Nel 2017 i due terzi (65,3%) del valore aggiunto dell’economia ambientale deriva dalla produzione di beni e servizi destinati alla gestione delle risorse naturali (ovvero riduzione del prelievo di risorse dall’ambiente e altre azioni per la conservazione e il mantenimento degli stock); tra queste prevale la gestione delle risorse energetiche che realizza il 60% del valore aggiunto, con un 47,2% del valore aggiunto derivante da produzione di energia da fonti rinnovabili – idroelettrico, solare, eolico, geotermico, biomasse, biocombustibili – e un 12,3% da risparmi nella gestione del calore/energia.
Il restante terzo (34,7%) di valore aggiunto è relativo alle attività di protezione dell’ambiente e registra il maggiore apporto nella gestione rifiuti (19,7%); seguono la gestione delle acque reflue con l’8,3% del valore aggiunto, protezione e risanamento del suolo, delle acque del sottosuolo e delle acque di superficie con il 4,0%, la protezione di aria e clima con l’1,9%.
Il confronto internazionale, disponibile su dati al 2016, evidenzia che l’economia ambientale pesa maggiormente in Finlandia dove vale il 5,7% del PIL, in Estonia con il 4,6%, Austria con 3,8% e Danimarca con 3,3%. Il 2,1% del PIL dell’Italia sopravanza l’1,9% della Spagna, l’1,8% della Germania e l’1,4% del Regno Unito e della Francia.
Nel dettaglio la produzione di energia da rinnovabili in Italia vale 1 punto di PIL, il doppio rispetto allo 0,5% della media dell’Unione europea; l’Italia, con Danimarca e Bulgaria, è al terzo posto nell’Unione per il peso di questo segmento della green economy, dietro a Finlandia (1,3%) e Lettonia (1,1%); il peso dell’economia italiana da rinnovabili supera quello della Spagna (0,8% di PIL), della Germania (0,5%) e della Francia (0,2%).
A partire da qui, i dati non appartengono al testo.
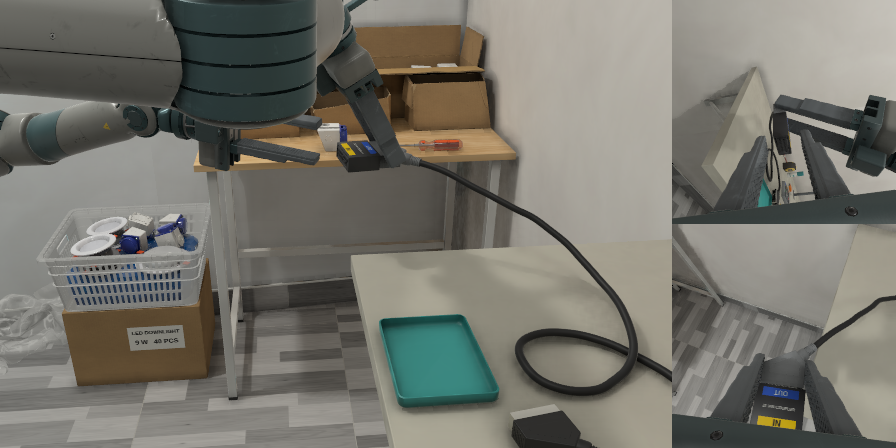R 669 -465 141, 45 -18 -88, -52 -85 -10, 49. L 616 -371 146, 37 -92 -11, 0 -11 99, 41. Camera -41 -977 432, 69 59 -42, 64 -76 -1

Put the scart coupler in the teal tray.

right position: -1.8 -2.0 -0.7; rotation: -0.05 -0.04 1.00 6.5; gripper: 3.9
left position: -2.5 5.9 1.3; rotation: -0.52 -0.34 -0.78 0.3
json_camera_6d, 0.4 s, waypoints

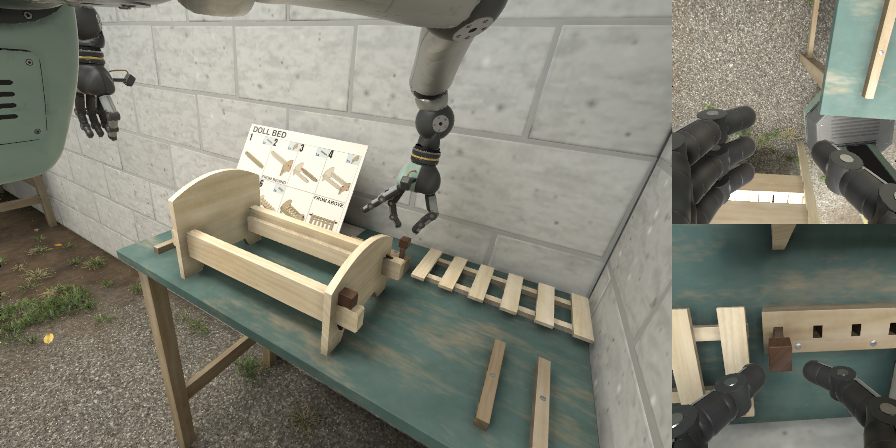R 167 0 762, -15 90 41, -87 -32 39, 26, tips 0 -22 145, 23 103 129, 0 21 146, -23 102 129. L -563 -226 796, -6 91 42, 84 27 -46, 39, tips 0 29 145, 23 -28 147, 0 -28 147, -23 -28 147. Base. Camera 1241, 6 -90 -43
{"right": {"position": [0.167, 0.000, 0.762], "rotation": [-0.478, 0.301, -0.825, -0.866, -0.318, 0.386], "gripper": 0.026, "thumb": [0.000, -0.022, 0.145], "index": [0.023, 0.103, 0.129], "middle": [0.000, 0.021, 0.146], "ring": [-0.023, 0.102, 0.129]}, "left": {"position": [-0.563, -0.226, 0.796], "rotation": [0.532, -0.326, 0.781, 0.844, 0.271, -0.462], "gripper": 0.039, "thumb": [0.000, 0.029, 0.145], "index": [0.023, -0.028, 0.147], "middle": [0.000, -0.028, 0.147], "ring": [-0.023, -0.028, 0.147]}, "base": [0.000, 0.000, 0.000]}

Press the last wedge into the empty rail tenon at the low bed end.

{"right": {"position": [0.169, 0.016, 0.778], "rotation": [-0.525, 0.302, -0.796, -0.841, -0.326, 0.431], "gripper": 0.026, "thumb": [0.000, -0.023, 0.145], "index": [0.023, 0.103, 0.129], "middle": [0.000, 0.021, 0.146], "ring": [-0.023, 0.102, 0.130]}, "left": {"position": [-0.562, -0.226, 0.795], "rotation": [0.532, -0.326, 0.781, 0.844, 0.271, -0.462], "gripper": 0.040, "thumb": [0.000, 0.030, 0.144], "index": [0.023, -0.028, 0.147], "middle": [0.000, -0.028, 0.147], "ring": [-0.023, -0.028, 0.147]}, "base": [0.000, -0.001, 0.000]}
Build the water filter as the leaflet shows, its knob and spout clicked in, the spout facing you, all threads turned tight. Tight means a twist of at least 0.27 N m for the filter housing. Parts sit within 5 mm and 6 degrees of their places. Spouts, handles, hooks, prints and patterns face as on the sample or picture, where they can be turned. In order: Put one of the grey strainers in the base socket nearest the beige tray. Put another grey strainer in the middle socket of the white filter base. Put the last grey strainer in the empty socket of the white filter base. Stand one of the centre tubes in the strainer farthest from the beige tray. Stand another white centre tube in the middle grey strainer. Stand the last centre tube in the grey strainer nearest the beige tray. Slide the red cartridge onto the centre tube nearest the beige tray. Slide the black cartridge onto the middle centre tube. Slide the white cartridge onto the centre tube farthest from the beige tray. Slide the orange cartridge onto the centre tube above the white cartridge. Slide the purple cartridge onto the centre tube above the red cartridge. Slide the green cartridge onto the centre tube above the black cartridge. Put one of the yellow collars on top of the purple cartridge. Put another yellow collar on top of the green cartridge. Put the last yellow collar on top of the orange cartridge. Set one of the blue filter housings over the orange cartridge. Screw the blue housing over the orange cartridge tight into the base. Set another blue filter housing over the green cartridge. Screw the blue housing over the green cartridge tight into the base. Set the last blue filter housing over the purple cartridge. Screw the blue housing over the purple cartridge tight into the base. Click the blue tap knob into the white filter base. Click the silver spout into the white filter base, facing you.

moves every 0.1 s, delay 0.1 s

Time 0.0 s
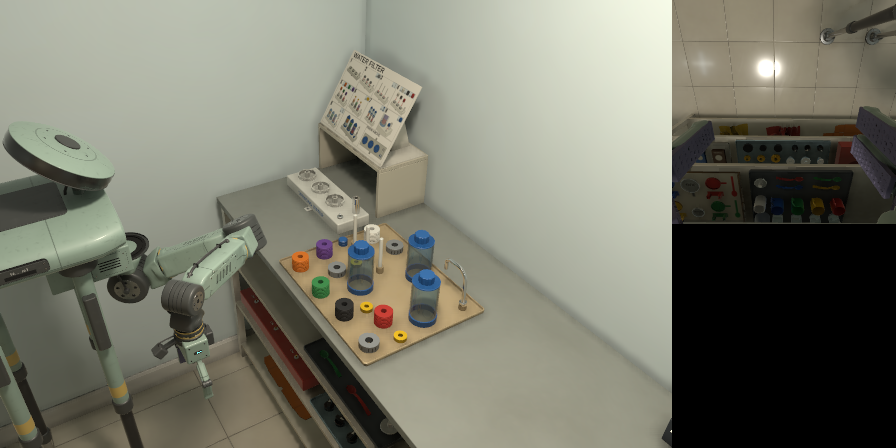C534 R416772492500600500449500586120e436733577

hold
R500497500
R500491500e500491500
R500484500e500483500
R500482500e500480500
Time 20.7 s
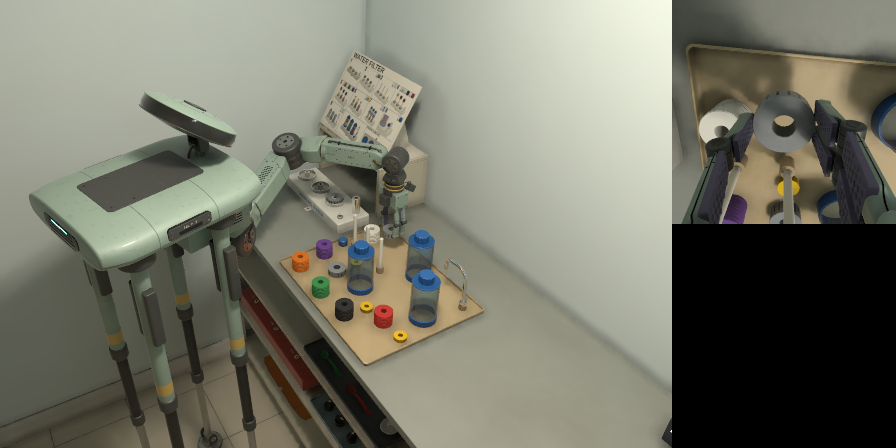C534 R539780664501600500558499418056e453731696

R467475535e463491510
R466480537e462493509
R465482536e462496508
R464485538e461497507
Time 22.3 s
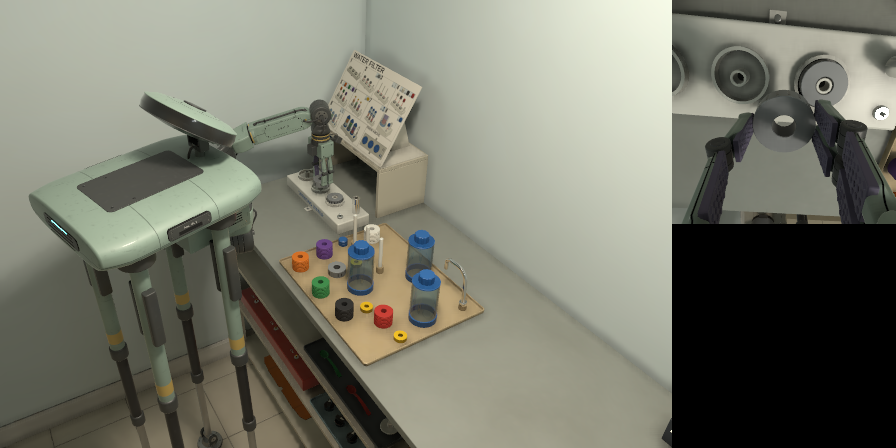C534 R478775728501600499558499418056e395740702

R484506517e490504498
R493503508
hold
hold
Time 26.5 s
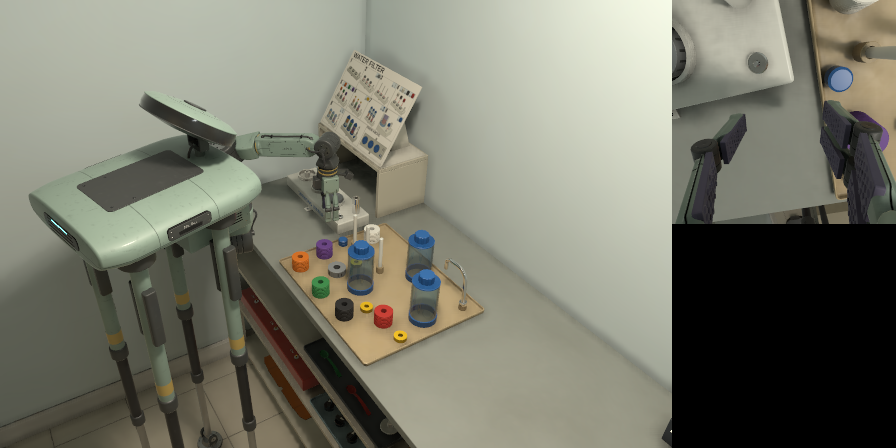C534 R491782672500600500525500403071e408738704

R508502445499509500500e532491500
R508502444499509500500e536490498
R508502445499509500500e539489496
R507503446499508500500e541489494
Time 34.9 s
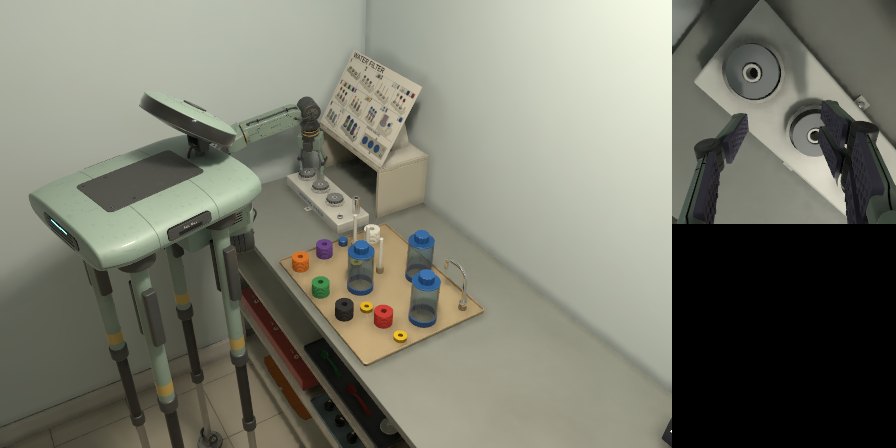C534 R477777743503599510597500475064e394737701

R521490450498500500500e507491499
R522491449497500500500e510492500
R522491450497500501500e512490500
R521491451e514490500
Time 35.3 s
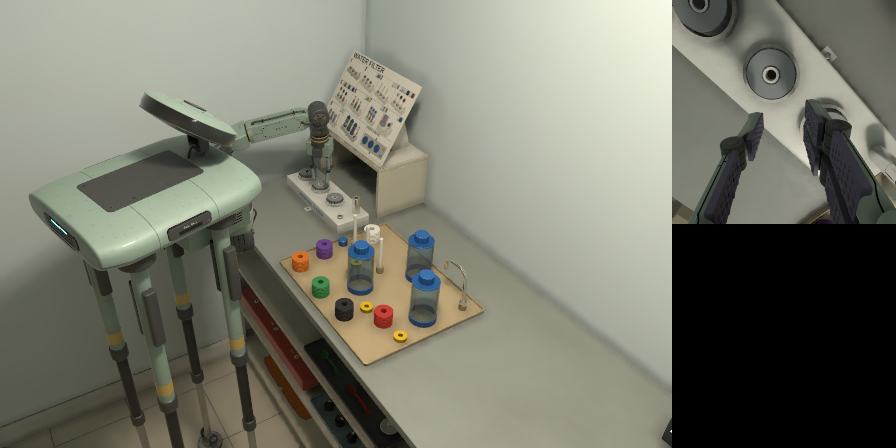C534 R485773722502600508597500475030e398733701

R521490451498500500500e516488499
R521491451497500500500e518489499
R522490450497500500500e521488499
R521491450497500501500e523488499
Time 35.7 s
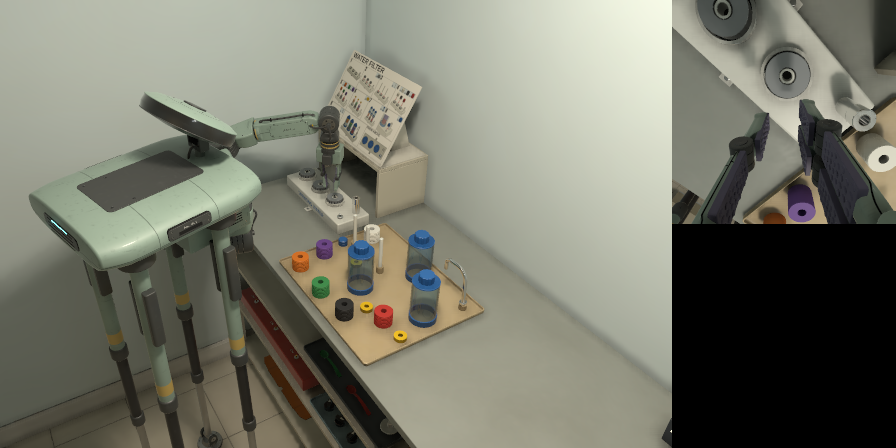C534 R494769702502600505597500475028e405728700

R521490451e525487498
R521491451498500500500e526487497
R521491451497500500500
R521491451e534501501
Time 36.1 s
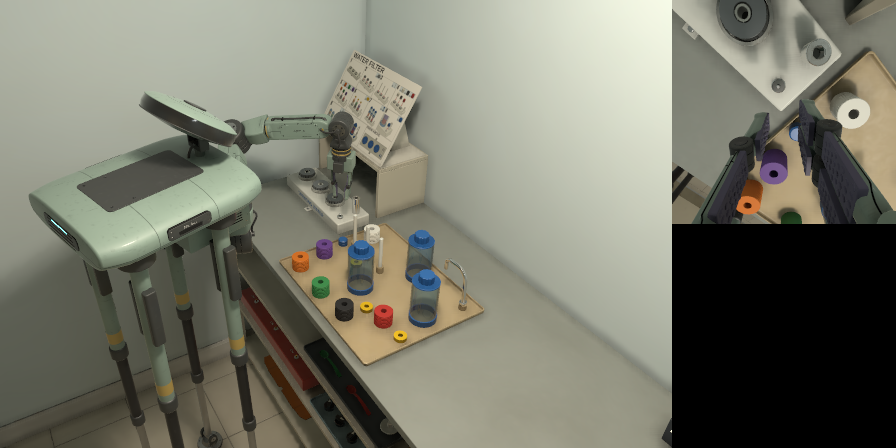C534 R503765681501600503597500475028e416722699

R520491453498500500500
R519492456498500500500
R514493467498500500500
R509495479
Nell’arco di un triennio il valore aggiunto dell’economia ambientale italiana è salito del 10,7%; tra i settori green più rilevanti, si osservano crescite più marcate nella gestione delle acque reflue (+14,3%) e nella produzione di energia da fonti rinnovabili (+12,2%); meno dinamica la gestione dei rifiuti (+5,8%).
Va infine ricordato che la dinamica della produzione di energia da fonti rinnovabili interessa 99 mila imprese della filiera delle FER con 304 mila addetti; le imprese della filiera appartengono principalmente (87%) all’Installazione, manutenzione e riparazione di impianti elettrici in edifici o in altre opere di costruzione, poco meno di un decimo (9%) produce energia; il restante 4% opera nella fabbricazione di motori, generatori e trasformatori elettrici, recupero e preparazione per il riciclaggio dei rifiuti solidi urbani, industriali e biomasse e fabbricazione di turbine e turboalternatori.